Serious adverse events utility decrements

The SAE utility decrements were based on analyses performed using a regression model by pooling data across solid tumor trials (Table 4)²⁸.

Multiple myeloma progression utility decrements

MM progression was modeled by applying a 19.5% decrement to the baseline utility of patients with non-progressive disease, as previously done by van Agthoven et al.⁴⁴, with a baseline utility of 0.80 for patients with non-progressive disease (typically such patients were on, or had recently completed, first-line anti-myeloma treatment).

Costs

The model inputs included direct medical costs for drug acquisition, drug administration, SAEs, SRE management (hospital, outpatient, long-term care and hospice, strong opioid, ED visits, physical therapy, and skilled nursing facility), direct non-medical costs (for caregiver time and driving/parking time to attend medical appointments), and indirect costs (short-term disability and productivity loss). All of the above costs were included in the societal perspective analysis. The payer perspective did not include direct non-medical costs or indirect costs.

Drug acquisition costs were based on average selling prices per dose (ASP; $1,928 and $45 for denosumab and zoledronic acid, respectively) from the Centers for Medicare & Medicaid Services (Q3 2017)⁴⁵. Wholesale drug acquisition costs per dose (WAC; $2,155 and $922, respectively) in 2017 were used for an alternative scenario analysis (Table 5). The doses given were: denosumab 120 mg subcutaneously every 4 weeks and zoledronic acid 4 mg intravenously every 4 weeks. Modifications to the zoledronic acid dose were performed according to the label.

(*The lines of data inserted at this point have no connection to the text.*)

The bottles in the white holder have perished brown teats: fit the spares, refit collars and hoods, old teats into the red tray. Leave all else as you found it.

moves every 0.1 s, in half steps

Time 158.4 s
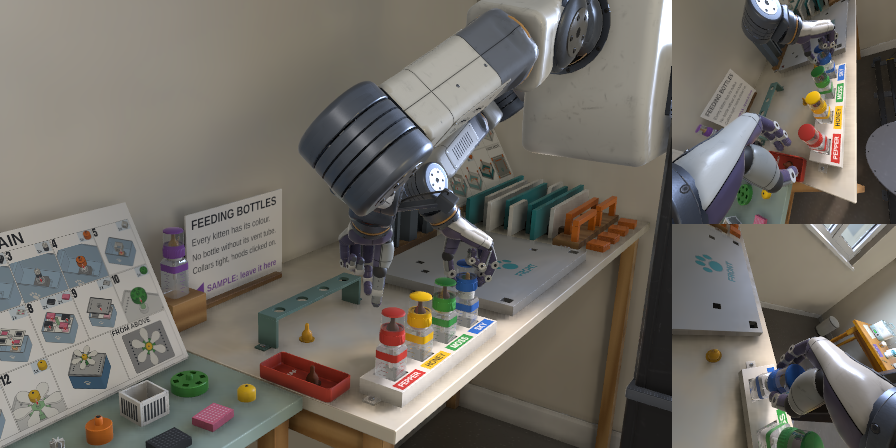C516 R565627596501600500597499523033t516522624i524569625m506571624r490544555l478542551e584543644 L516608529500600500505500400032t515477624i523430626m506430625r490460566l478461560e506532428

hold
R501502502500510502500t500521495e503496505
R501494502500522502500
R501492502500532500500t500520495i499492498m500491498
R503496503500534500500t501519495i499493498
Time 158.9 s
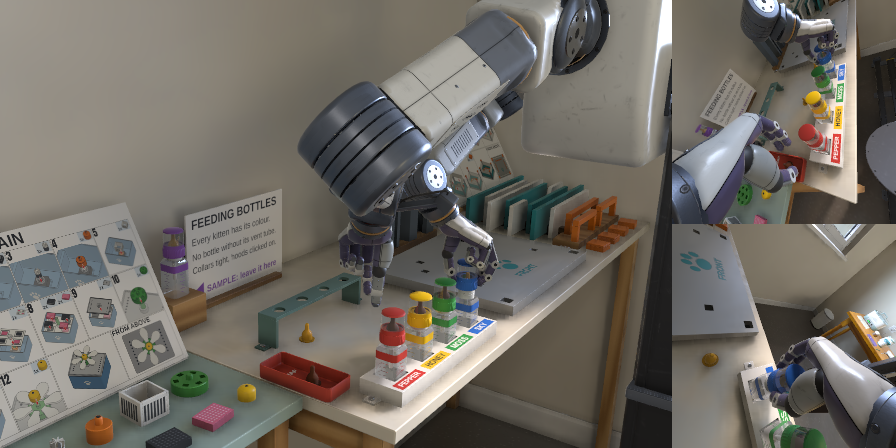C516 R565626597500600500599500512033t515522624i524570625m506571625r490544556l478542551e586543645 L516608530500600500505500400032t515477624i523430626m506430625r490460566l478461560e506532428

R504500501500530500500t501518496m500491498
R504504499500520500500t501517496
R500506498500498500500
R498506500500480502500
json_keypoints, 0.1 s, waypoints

Table 5. Summary of all cost inputs.

Direct costs (2017 adjusted costs)	Cost (US$)	Unit	Source for cost calculations
Drug costs
Drug cost—denosumab	1,928/2,155	Per dose	ASP/WAC
Drug cost—zoledronic acid	45/922	Per dose	ASP/WAC
Administration costs
Administration fee—denosumab^a	42.18	Per dose	Stopeck et al.^28 (2012)
Administration fee—zoledronic acid^b	184.17	Per dose	Stopeck et al.^28 (2012)
Renal monitoring fee	25.52	Per dose	Stopeck et al.^28 (2012)
Costs by SRE
Inpatient
Vertebral or non-vertebral fracture	9,146	Per SRE episode	Barlev et al.^59 (2010)
Radiation to bone	2,228	Per SRE episode	Barlev et al.^59 (2010)
Surgery to bone	38,557	Per SRE episode	Barlev et al.^59 (2010)
Spinal cord compression	27,466	Per SRE episode	Barlev et al.^59 (2010)
Outpatient
Vertebral or non-vertebral fracture	1,713	Per SRE episode	Stopeck et al.^28 (2012)
Radiation to bone	10,003	Per SRE episode	Stopeck et al.^28 (2012)
Surgery to bone	523	Per SRE episode	Stopeck et al.^28 (2012)
Spinal cord compression	1,611	Per SRE episode	Stopeck et al.^28 (2012)
Emergency department	536	Per SRE episode	Nash Smyth et al.^11 (2016)
Long-term care and hospice	85	Per SRE episode	LTC: Amgen MarketScan DoF Hospice (Amgen data on file, 2017), Jayasekera et al.^48 (2014)
Physical therapy and devices	11	Per SRE episode	Amgen MarketScan DoF (Amgen data on file, 2017)
Skilled nursing facility	1,744	Per SRE episode	Calculated on Jayasekera et al.^48 (2014)
Strong opioid use	26	Per SRE episode	Calculated on von Moos et al.^50 (2016) Delea et al.^51 (2004)
SAEs
ONJ	660	Per SAE episode	Xie et al.^47 (2011), Bell et al.^46 (2011)
Hypocalcemia	166	Per SAE episode	Xie et al.^47 (2011), Bell et al.^46 (2011)
Renal toxicity	292	Per SAE episode	Xie et al.^47 (2011), Bell et al.^46 (2011)
MM treatment costs (per month)
First line	18,272	Per month	Based on WAC prices as of September 6, 2017
Second line	18,256	Per month	Based on WAC prices as of September 6, 2017
Third line	18,367	Per month	Based on WAC prices as of September 6, 2017
Direct non-medical and indirect costs (2017 adjusted costs)
SRE visit driving and parking time	58	Per SRE episode	2 hours driving for bone complication visit with a $5 parking fee. Average hourly rates used at a cost of $26.49 (BLS)
SRE caregiver burden	4,835	Per SRE episode	Gridelli et al.^52 (2007)
Short-term disability and productivity loss	894	Per SRE episode	Qian et al.^49 (2015)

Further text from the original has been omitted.